Réalisation technique
La plume est en fonctionnement, en revanche, elle nécessite un assemblage plus robuste (la stabilité du microphone) ainsi que la possibilité de changer de plume aisément. Il s’agira aussi d’essayer différents supports d’inscription (papier, grain du papier, expérimenter d’autres surfaces) et enfin de trouver l’agencement adéquat «main-plume» afin de permettre au poète d’aborder convenablement l’écriture avec cet instrument. Sans oublier l’optimisation du dispositif électroacoustique et éviter l’encombrement des câbles audio et électriques (utilisation de système HF).
Réalisation informatique
Le développement de l’interface numérique se fera avec la programmation modulaire que nous permet MaxMsp. Il s’agira de construire un «patch» de concert qui réunira les modules de traitements, le spatialisateur de l’Ircam, un protocole de communication avec le logiciel Holo-Edit du Gemem qui sert à générer des trajectoires pour le Spat. Comme ces différents modules sont contrôlés par des paramètres déterminés, la partie la plus importante sera d’élaborer une partition électronique regroupant les traitements sonore et la spatialisation à effectuer sur les inscriptions de la plume ainsi que sur la voix, les événements à enclencher tout le long de la lecture/performance. Quel son ? À quel moment ? Quel effet ? Dans quel(s) haut-parleur(s) ? Comment (trajectoires) ? Quelle durée? etc. Cette partition sera écrite, au fur et à mesure de nos recherches et expérimentations dont nous présentons les ébauches dans le dossier artistique.
Réalisation sonore
Création d’espaces acoustiques virtuels :
Nous aurons à marquer les moments, baliser les contours des espaces internes de la poésie (le texte est constitué par le continuum sonore lui-même), afin de pouvoir les anticiper pour les adapter à l’espace externe, aux dimensions de la salle de spectacle et aux capacités de l’écoute collective. Cette première étape sera celle du déchiffrage, dans le rapport de l’espace de l’oeuvre à l’espace d’écoute.

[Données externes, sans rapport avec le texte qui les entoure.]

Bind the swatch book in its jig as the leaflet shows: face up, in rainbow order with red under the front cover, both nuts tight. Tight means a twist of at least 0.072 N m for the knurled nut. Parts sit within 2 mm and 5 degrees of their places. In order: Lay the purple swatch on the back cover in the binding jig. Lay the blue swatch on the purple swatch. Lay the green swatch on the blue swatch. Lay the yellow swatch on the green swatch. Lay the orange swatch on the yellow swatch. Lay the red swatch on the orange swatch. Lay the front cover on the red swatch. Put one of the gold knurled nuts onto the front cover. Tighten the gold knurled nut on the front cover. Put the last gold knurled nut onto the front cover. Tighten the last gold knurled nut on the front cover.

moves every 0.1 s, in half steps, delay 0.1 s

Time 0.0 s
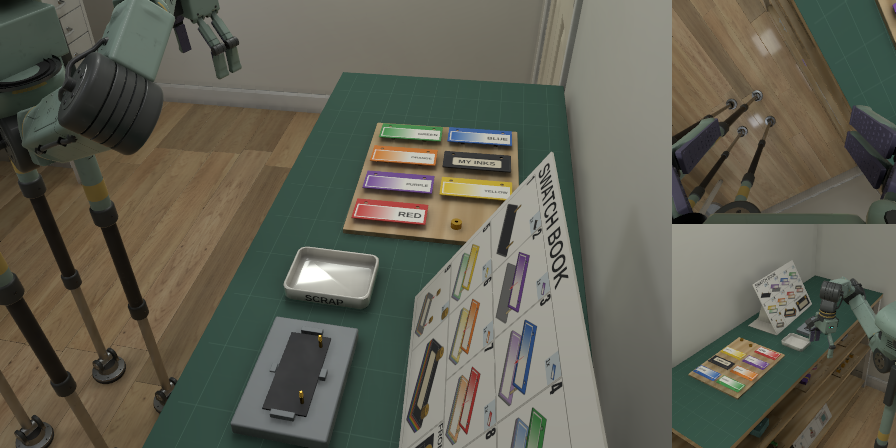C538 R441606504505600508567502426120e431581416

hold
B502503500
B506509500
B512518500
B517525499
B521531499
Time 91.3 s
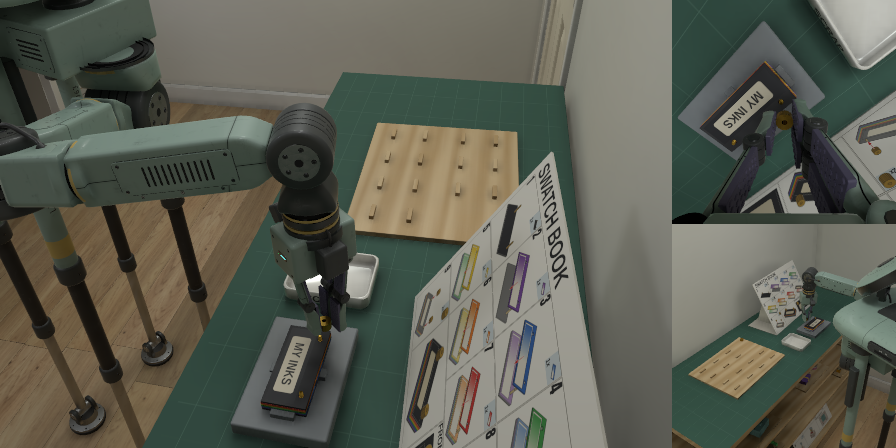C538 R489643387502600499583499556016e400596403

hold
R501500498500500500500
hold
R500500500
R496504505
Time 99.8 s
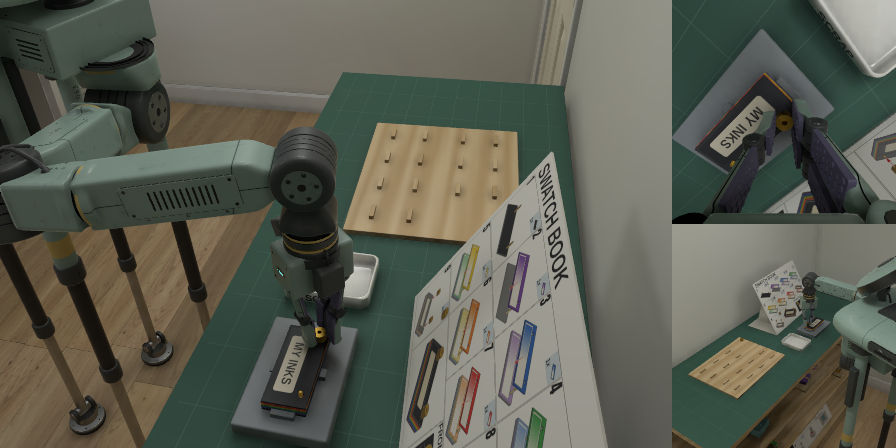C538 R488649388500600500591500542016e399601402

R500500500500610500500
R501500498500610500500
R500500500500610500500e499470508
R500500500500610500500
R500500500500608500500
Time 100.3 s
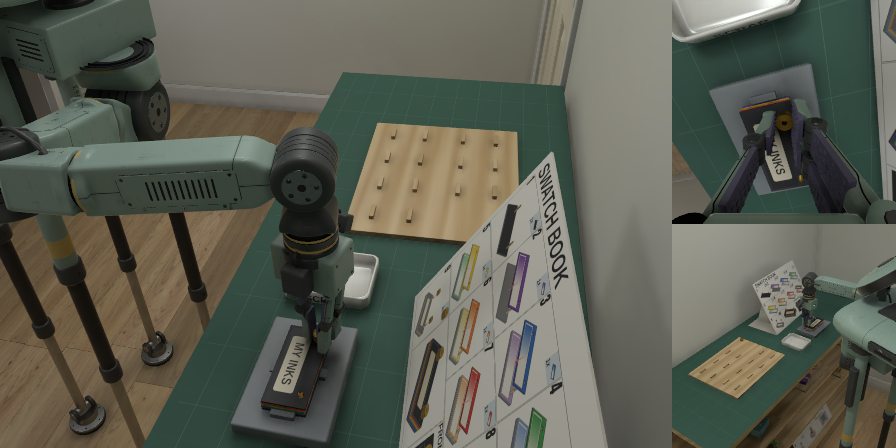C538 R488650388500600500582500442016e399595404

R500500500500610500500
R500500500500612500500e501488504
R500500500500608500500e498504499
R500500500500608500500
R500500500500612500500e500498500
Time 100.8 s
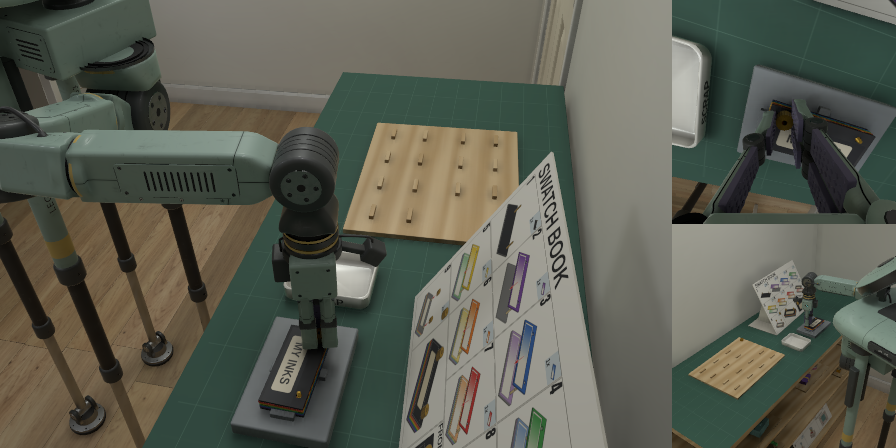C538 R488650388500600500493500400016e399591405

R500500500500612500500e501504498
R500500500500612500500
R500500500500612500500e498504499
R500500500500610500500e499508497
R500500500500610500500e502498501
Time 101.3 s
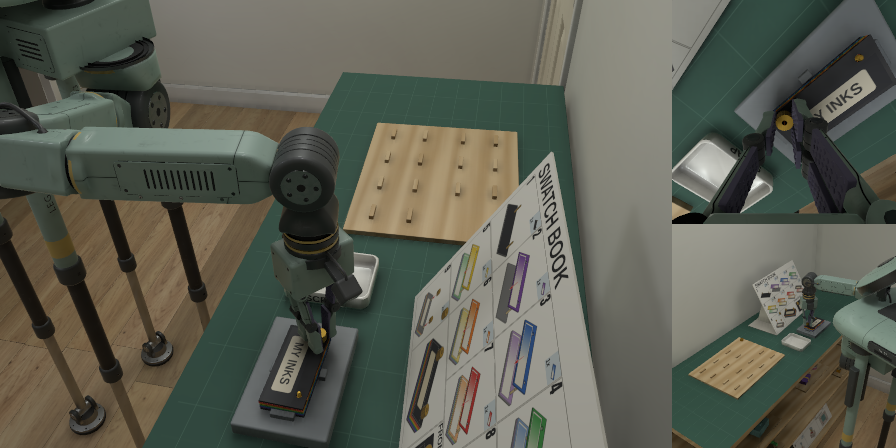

Déploiement d’une durée d’écoute :
« …il est possible… de concevoir les moments successifs du temps indépendamment de l’espace, mais lorsqu’on ajoute à l’instant actuel ceux qui le précédaient… ce n’est pas sur ces instants eux-même qu’on opère, puisqu’il sont à jamais évanouis, mais bien sur la trace durable qu’ils nous paraissent avoir laissée dans l’espace en le traversant.» Henri Bergson, Essai sur les données immédiates de la conscience, p.60, Ed. Librairie Félix Alcan, Paris 1914.
(Nous nous pencherons aussi sur la conception Bergsonienne de la mémoire (Matière et Mémoire, 1896)
et comment elle investit cette «trace durable»).
Multiplicité de la voix :
Il faudra chercher et trouver avec une précision toute «musicale» les points de départs, les points de jonctions, les disparitions, les apparitions, les croisement. Les noter sur un relevé graphique pour la performance, être prêt à bien aménager les contrastes dynamiques, réussir les pianissimo… mettre en place les respirations. Il faudra aussi distinguer les moments structurels, pour donner une valeur optimale en choisissant les couples de projecteurs [les espaces virtuels] les plus appropriés au calibre des formes. Ce sera le moment de la mise en place de l’accentuation intentionnelle et significative du texte, augmentée du flux sonore. Le format multi-phonique nous permet maintenant d’organiser nos plans, mouvement et contrastes en figures volontaires, selon une partition, maintenant, en temps réel. Ce qu’un nouveau format autorise, offre un territoire neuf à conquérir. Les sons seront nos intercesseurs pour faire avoisiner les composantes constituantes de ce nouveau territoire.